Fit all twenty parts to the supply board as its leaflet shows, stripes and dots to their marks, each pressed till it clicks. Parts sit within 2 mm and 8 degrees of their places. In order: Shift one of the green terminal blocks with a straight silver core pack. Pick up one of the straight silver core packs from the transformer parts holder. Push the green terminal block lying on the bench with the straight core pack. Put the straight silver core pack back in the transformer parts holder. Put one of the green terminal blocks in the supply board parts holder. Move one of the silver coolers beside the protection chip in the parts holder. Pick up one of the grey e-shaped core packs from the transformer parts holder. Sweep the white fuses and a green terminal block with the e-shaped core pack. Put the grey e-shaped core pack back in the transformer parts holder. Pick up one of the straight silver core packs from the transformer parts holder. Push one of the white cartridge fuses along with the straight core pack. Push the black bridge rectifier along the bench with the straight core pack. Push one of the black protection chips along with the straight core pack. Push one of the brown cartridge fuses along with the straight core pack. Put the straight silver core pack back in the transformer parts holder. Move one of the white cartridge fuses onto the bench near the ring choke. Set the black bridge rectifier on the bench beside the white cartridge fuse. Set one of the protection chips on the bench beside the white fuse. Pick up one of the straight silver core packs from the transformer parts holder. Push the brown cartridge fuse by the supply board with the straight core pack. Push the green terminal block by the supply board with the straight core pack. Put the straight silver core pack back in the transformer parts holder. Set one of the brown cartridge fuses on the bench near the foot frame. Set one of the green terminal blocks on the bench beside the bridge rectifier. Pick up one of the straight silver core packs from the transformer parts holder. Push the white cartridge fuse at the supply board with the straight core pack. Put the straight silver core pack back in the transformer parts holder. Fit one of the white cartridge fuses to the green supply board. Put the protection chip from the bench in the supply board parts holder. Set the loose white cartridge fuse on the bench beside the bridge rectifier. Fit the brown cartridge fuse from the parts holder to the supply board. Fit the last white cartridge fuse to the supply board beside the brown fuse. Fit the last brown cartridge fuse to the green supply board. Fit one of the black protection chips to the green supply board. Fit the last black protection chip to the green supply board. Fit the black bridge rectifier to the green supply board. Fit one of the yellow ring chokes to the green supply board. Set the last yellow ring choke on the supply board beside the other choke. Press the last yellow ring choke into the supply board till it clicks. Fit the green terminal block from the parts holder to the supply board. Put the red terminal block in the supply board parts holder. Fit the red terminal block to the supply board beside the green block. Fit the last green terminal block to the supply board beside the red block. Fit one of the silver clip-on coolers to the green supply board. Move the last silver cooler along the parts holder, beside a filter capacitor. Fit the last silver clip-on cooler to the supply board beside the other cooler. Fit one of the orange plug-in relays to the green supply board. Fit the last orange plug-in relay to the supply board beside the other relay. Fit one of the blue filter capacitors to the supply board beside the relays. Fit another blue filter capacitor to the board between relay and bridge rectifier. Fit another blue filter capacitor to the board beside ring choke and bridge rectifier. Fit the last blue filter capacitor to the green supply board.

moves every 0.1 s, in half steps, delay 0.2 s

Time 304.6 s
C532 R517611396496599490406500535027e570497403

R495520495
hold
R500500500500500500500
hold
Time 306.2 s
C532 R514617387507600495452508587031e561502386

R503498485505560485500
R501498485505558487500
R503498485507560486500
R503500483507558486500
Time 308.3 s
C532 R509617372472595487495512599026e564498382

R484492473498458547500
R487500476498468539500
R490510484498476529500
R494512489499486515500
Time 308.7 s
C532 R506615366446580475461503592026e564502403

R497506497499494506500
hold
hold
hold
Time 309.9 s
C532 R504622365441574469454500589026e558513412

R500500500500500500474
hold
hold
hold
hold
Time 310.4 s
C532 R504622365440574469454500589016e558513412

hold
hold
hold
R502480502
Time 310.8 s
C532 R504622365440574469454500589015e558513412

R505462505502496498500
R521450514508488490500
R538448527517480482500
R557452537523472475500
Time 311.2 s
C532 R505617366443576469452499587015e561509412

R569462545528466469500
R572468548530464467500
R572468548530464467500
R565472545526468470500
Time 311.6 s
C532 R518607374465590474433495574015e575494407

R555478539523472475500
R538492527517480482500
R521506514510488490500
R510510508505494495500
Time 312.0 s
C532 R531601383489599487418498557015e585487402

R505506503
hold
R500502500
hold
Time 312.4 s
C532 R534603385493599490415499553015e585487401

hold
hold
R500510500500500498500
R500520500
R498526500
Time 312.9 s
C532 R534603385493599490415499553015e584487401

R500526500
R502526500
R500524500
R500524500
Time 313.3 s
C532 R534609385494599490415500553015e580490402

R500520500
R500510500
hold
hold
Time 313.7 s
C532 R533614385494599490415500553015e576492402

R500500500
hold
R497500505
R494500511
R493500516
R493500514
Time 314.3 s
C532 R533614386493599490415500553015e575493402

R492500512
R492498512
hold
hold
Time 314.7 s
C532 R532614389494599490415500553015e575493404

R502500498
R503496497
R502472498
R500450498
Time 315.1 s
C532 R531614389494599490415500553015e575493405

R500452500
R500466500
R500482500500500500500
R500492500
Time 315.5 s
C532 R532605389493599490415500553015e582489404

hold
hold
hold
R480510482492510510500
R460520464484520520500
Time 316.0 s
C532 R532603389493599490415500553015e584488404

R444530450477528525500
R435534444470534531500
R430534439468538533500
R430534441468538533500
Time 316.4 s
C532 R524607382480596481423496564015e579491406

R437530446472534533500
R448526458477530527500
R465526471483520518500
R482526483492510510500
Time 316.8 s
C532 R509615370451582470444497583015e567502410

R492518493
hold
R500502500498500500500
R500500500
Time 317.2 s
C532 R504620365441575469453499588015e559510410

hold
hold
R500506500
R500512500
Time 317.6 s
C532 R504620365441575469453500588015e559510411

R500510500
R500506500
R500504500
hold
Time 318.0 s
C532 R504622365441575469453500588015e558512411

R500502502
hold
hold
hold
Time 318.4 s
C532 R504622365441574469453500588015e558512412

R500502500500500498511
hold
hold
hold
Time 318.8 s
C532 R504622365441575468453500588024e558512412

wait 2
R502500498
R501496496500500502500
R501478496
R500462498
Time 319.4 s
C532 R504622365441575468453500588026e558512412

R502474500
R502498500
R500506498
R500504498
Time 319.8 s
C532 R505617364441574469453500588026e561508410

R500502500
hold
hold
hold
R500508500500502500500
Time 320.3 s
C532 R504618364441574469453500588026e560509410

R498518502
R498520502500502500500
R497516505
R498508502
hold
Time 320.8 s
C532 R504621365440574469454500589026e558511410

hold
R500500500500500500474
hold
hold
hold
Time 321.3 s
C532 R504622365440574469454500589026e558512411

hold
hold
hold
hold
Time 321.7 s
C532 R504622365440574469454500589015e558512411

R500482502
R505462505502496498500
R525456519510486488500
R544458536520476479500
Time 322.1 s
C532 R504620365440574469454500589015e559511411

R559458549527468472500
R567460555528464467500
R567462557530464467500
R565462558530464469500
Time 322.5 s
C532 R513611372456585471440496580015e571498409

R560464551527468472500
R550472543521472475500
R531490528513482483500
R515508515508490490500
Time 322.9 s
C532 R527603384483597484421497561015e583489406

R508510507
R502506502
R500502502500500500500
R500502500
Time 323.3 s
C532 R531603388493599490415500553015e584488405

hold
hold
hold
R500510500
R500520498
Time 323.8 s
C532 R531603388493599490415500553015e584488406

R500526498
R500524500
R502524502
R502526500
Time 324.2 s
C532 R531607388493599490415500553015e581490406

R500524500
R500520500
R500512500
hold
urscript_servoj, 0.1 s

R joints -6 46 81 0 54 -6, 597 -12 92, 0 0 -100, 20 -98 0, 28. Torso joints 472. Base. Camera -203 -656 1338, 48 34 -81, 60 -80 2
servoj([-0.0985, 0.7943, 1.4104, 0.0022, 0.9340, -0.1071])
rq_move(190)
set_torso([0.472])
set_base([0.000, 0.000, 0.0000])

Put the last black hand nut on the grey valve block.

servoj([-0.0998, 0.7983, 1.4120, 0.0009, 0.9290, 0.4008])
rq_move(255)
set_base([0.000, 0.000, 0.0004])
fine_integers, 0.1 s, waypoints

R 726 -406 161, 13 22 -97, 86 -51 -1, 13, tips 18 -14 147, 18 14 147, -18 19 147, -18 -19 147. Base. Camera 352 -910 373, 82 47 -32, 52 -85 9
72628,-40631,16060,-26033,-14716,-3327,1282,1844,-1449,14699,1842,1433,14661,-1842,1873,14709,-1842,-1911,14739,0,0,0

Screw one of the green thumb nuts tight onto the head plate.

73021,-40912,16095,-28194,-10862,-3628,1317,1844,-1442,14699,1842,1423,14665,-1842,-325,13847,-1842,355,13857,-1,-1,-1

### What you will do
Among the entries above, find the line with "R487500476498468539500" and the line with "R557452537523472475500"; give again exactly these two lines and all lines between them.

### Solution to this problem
R487500476498468539500
R490510484498476529500
R494512489499486515500
Time 308.7 s
C532 R506615366446580475461503592026e564502403

R497506497499494506500
hold
hold
hold
Time 309.9 s
C532 R504622365441574469454500589026e558513412

R500500500500500500474
hold
hold
hold
hold
Time 310.4 s
C532 R504622365440574469454500589016e558513412

hold
hold
hold
R502480502
Time 310.8 s
C532 R504622365440574469454500589015e558513412

R505462505502496498500
R521450514508488490500
R538448527517480482500
R557452537523472475500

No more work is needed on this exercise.